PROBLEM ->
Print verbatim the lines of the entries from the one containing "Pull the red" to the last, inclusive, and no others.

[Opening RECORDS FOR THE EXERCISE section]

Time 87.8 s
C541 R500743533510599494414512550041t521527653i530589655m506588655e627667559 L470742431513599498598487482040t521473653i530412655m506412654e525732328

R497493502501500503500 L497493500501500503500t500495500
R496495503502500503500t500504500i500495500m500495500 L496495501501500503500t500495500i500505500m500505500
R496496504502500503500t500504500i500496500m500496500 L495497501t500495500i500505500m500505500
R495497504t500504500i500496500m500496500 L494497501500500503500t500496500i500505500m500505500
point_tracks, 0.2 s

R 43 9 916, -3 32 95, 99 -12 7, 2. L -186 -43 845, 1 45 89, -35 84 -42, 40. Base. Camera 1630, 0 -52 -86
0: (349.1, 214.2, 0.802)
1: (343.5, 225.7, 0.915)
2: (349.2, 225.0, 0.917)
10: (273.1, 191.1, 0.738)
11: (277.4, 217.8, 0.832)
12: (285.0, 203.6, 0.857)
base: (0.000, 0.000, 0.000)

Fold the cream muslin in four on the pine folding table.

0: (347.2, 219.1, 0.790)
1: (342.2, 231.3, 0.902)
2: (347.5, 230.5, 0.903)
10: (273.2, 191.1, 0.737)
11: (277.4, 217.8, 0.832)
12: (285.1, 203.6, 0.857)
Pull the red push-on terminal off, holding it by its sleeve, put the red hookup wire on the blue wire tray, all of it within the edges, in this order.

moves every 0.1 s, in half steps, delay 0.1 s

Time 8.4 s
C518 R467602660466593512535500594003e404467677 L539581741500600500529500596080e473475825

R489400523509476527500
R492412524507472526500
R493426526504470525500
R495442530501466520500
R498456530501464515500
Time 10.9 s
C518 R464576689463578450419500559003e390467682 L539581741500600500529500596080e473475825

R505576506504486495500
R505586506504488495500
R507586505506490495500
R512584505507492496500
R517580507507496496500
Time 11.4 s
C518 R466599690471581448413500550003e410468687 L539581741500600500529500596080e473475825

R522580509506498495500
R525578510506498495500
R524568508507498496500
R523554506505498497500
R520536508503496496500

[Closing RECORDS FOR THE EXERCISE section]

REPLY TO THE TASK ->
Pull the red push-on terminal off, holding it by its sleeve, put the red hookup wire on the blue wire tray, all of it within the edges, in this order.

moves every 0.1 s, in half steps, delay 0.1 s

Time 8.4 s
C518 R467602660466593512535500594003e404467677 L539581741500600500529500596080e473475825

R489400523509476527500
R492412524507472526500
R493426526504470525500
R495442530501466520500
R498456530501464515500
Time 10.9 s
C518 R464576689463578450419500559003e390467682 L539581741500600500529500596080e473475825

R505576506504486495500
R505586506504488495500
R507586505506490495500
R512584505507492496500
R517580507507496496500
Time 11.4 s
C518 R466599690471581448413500550003e410468687 L539581741500600500529500596080e473475825

R522580509506498495500
R525578510506498495500
R524568508507498496500
R523554506505498497500
R520536508503496496500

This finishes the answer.